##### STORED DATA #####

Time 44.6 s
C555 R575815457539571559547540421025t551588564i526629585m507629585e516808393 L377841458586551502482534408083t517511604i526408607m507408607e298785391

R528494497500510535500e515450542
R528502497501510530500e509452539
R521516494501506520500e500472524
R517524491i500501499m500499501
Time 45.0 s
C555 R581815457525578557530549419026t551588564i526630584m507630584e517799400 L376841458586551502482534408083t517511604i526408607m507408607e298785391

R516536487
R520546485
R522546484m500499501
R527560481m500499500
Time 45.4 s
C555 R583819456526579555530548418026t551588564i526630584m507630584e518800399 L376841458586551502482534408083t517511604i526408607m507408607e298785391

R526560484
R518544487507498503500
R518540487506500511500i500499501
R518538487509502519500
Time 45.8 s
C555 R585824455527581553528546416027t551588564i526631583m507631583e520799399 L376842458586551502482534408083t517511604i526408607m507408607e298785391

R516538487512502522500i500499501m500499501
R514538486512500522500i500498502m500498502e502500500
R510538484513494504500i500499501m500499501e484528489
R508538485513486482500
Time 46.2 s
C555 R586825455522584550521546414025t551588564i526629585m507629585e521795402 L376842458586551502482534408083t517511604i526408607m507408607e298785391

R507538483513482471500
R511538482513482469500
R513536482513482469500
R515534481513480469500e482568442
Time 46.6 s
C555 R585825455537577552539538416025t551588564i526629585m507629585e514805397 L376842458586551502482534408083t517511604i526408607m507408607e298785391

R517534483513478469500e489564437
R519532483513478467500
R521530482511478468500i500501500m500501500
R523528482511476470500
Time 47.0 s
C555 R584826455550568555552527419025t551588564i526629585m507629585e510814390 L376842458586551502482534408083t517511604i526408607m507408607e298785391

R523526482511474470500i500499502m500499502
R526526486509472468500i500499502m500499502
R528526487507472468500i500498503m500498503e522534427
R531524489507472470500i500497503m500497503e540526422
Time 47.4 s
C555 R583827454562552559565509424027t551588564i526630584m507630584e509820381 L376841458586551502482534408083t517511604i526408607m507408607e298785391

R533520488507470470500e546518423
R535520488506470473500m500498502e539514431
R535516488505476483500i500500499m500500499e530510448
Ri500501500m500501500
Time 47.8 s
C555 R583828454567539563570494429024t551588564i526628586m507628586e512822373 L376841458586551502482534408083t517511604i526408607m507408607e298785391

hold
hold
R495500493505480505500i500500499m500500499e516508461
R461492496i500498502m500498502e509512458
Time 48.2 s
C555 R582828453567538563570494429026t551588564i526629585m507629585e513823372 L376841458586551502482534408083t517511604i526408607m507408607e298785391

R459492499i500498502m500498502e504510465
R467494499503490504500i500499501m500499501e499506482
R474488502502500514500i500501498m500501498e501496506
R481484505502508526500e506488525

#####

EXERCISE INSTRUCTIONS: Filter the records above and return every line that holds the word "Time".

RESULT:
Time 44.6 s
Time 45.0 s
Time 45.4 s
Time 45.8 s
Time 46.2 s
Time 46.6 s
Time 47.0 s
Time 47.4 s
Time 47.8 s
Time 48.2 s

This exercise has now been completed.